После полудня стало дождливо и ветрено, ветер сорвал «Адвенчер» с якоря, однако быстрые действия команды позволили вскоре исправить положение. Поскольку плохая погода вынуждала нас оставаться на корабле, мы все это время приводили в порядок собранные нами растения и животных и зарисовали неизвестные прежде экземпляры. Хотя мы занимались сбором растений уже три дня, новых видов было открыто пока не очень много. На таком процветающем острове, как Таити, это может служить убедительным доказательством достигнутой его обитателями высокой культуры. Ведь будь он меньше возделан, благодатная почва в таком климате заросла бы сотнями видов диких трав, тогда как теперь трудно было встретить хотя бы несколько. Животных тут тоже было немного, и не только из-за незначительной величины острова, но и потому, что он отделен от всех материков. Кроме полчищ крыс, которым жители позволяют свободно бегать вокруг, не предпринимая никаких мер, дабы вывести их или хотя бы уменьшить их число, мы встретили здесь из четвероногих только свиней да собак. Куда больше тут разных птиц, да и рыбы такие разнообразные, что едва ли не всегда, когда индейцы предлагали на продажу свежий улов, можно было надеяться на открытие. Такое многообразие этого класса живых существ объясняется, конечно, тем, что они легко и беспрепятственно могут перемещаться из одной части океана в другую; по той же причине некоторые виды их, особенно в тропиках, можно встретить по всему миру.
Что до мира растений, то здешние условия можно назвать неблагоприятными для ботаники. Но тем более благоприятны они во всех других отношениях. Конечно, натуралист хотел бы найти побольше диких растений, которых, как уже было сказано, на Таити немного; зато тем больше здесь съедобных овощей и фруктов, таких, как ямс, аронник [Tapo], таитянское яблоко, бананы и плоды хлебного дерева. Всего этого, особенно первых трех видов, для которых как раз сейчас был сезон, туземцы приносили нам для обмена в таком количестве, что ими могли прокормиться команды обоих кораблей.
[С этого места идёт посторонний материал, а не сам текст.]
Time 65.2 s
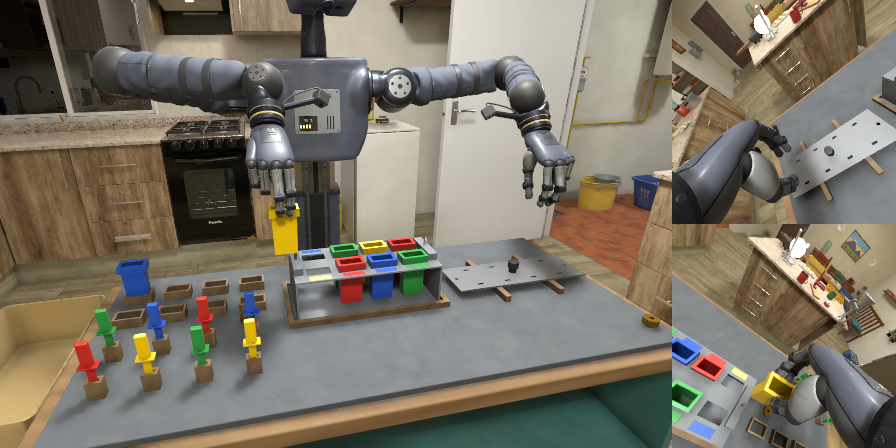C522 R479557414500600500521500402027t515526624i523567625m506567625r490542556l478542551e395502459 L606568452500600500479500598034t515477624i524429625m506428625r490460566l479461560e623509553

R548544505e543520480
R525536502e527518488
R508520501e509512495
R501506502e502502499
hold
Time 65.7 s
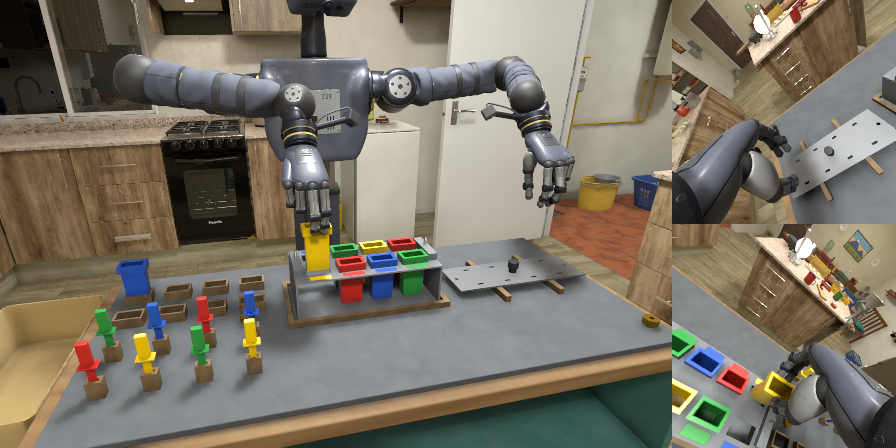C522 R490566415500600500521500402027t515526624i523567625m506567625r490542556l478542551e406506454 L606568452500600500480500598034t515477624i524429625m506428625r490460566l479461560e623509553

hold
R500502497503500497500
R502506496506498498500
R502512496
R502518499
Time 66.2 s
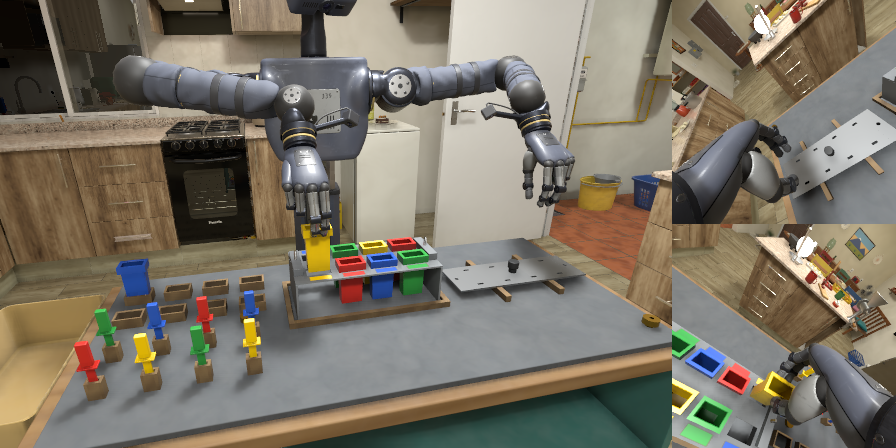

Наши цинготные больные от такой здоровой пищи поправлялись буквально на глазах, да и все мы чувствовали себя необычайно хорошо, если не считать поноса из-за резкой перемены в еде.
Недоставало только свежей свинины. Эту нехватку нам переносить было тем более трудно, что на каждой прогулке мы встречали множество этих животных, хотя островитяне и старались прятать их от нас. Наконец они стали запирать их в подобие маленьких хлевов, построенных низко и сверху плоско покрытых досками, так что получалось нечто вроде платформы, на которой сами жители сидели или лежали. Мы всеми мыслимыми способами пытались уговорить их, чтобы они продали нам свиней, предлагая взамен топоры, рубахи и другие товары, которые здесь особенно высоко ценились. Все тщетно. Они твердили, что свиньи — собственность эри,короля [259] . Вместо того чтобы удовольствоваться таким ответом и воздать должное доброй воле людей, которые снабжали нас пусть не свиньями, но всем другим продовольствием, благодаря которому поправились наши больные, да и все мы подкрепились, кое-кто из команды предложил капитанам забрать необходимое количество свиней силой, а затем отдать жителям столько европейских товаров, сколько мог, самое большее, стоить похищенный скот. Этот тиранический, более того, низменный и своекорыстный замысел был отвергнут с достойным презрением и негодованием.
259
По мнению издателя и комментатора дневников Кука Дж. Биглхоула, в 1773 г. таитянские вожди, учитывая, что остров сильно разорен в результате междоусобной войны, наложили запрет на продажу иноземцам свиней и кур.